The HIV Challenge was announced at the Center for Medicare & Medicaid Innovation Care Innovations Summit in Washington, D.C. ( www.hcidc.org ).
Kaiser Permanente, the nation’s largest nonprofit health care provider, has treated more than 60,000 people since the HIV epidemic emerged 30 years ago, and has reduced disparities among its current HIV population of more than 20,000 people by working to meet or exceed the objectives of the U.S. National HIV / AIDS Strategy.
The crux of the HIV Challenge (kp.org/hivchallenge) is to challenge other private health care providers and public and community health clinics to increase the number of HIV-positive people getting effective treatment by sharing Kaiser Permanente’s toolkit of clinical best practices, provider and patient education materials, mentoring, training and health IT expertise.
(Watch the excellent video series about Kaiser’s HIV Challenge here)
HIV is still an epidemic in the United States, with 56,000 people becoming infected each year and more than 1.1 million Americans living with HIV, but one in five people with HIV don’t know they are infected.

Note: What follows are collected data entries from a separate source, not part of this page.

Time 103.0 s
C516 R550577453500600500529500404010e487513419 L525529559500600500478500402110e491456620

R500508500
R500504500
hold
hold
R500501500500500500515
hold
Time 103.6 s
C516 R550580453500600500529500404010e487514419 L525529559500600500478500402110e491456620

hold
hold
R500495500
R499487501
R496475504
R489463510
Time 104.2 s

“The organizations presenting challenges here today are pushing the best minds in the country to create a better health care system. They represent exciting solutions to help address some of the nation’s most urgent health needs,” said CMS Acting Administrator Marilyn Tavenner.
Health care disparities are gaps in the quality of care associated with inequities encountered by racial, ethnic, poor and marginalized groups. The HIV Challenge is part of Kaiser Permanente’s larger work to identify, measure, research and eliminate disparities in health and health care in the United States. To learn more go to kp.org/healthdisparities.

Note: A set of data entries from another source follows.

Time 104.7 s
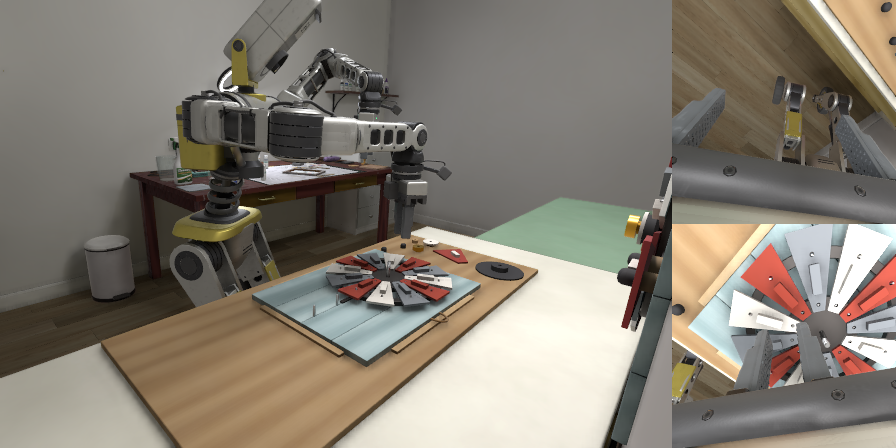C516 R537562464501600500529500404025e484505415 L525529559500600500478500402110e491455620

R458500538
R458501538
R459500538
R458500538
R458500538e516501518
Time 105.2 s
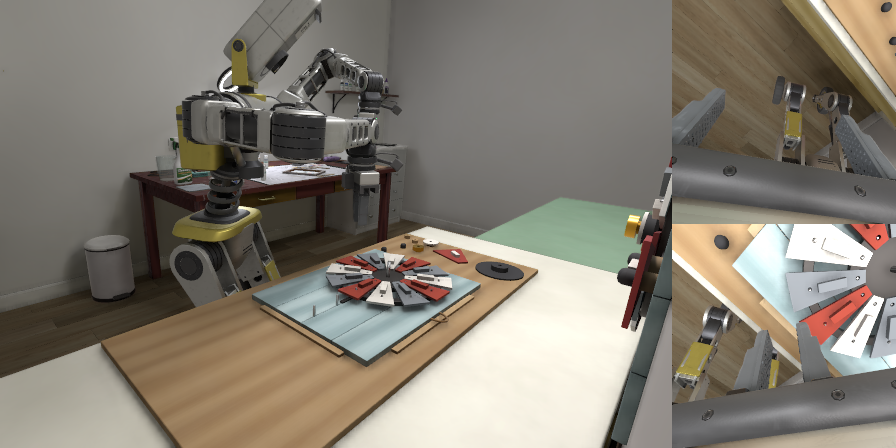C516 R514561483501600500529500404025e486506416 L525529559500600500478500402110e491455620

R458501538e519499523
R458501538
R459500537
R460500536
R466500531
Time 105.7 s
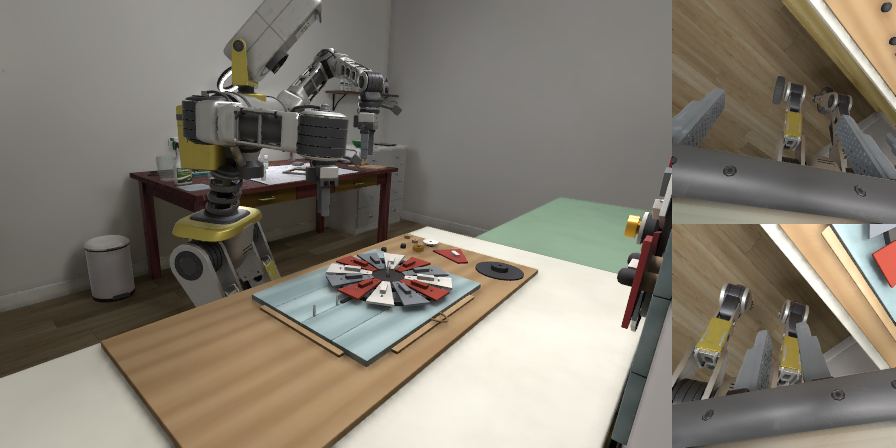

“Too many people are unaware they have HIV because access to effective prevention and care is insufficient,” said Michael Horberg, MD, director of HIV/AIDS for Kaiser Permanente, executive director of research for Mid-Atlantic Permanente Medical Group, and a member of the Presidential Advisory Council on HIV/AIDS. “People with HIV need to get into treatment because quality HIV treatment prevents others from getting infected. Patients on effective therapy and better case management are living longer and more productive lives. However, quality HIV treatment requires effort.”
Kaiser Permanente has demonstrated excellence in HIV clinical care outcomes with:
As part of its HIV Challenge effort, Kaiser Permanente is sharing these best practices and tools for private health care providers and community health clinics to replicate: quality improvement programs that measure gaps in care; testing, prevention and treatment guidelines; how to set up multi-disciplinary care team models that emphasize the “medical home” so HIV specialists, care managers, clinical pharmacists and providers work together; and education for both the provider and patient.

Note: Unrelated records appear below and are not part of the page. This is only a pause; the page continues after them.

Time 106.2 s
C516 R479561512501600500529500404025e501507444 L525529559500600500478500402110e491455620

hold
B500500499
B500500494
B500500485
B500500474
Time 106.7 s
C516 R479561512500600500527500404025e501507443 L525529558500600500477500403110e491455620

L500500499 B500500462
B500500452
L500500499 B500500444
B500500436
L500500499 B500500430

For more details on the HIV Challenge, to download the best-practices toolkit and to watch videos of success stories in setting up HIV clinics and reducing disparities, go to: kp.org/hivchallenge
“Our success in the treatment of patients with HIV/AIDS results from the excellence of our clinicians, our advanced IT systems, our integrated delivery system and our effective coordination across specialties,” said Robert Pearl, MD, chief executive officer and executive medical director of The Permanente Medical Group and Mid-Atlantic Permanente Medical Group. “In the same way that we have reduced the chances of our patients dying from cardiovascular disease and cancer significantly below the national averages, we have achieved outstanding clinical outcomes for our patients with HIV/AIDS.”
The National HIV/AIDS Strategy ( http://www.aids.gov/federal-resources/policies/national-hiv-aids-strategy/ ) calls for increased testing so that all Americans can know their HIV status, increased access to culturally sensitive prevention messages, community-targeted prevention and condom and clean needle access. NHAS also calls for improving access to quality HIV care because HIV medications not only improve individuals’ health and extend their life expectancy, they also reduce their risk of transmitting HIV to others. A recent scientific study found that effectively treating HIV patients with antiretroviral medications reduces HIV transmission by 96 percent. The study, known as HPTN 052, found that treating people with antiretroviral drugs before they are symptomatic can reduce the amount of virus in the blood sufficiently to reduce the risk of sexual transmission of HIV to an uninfected partner.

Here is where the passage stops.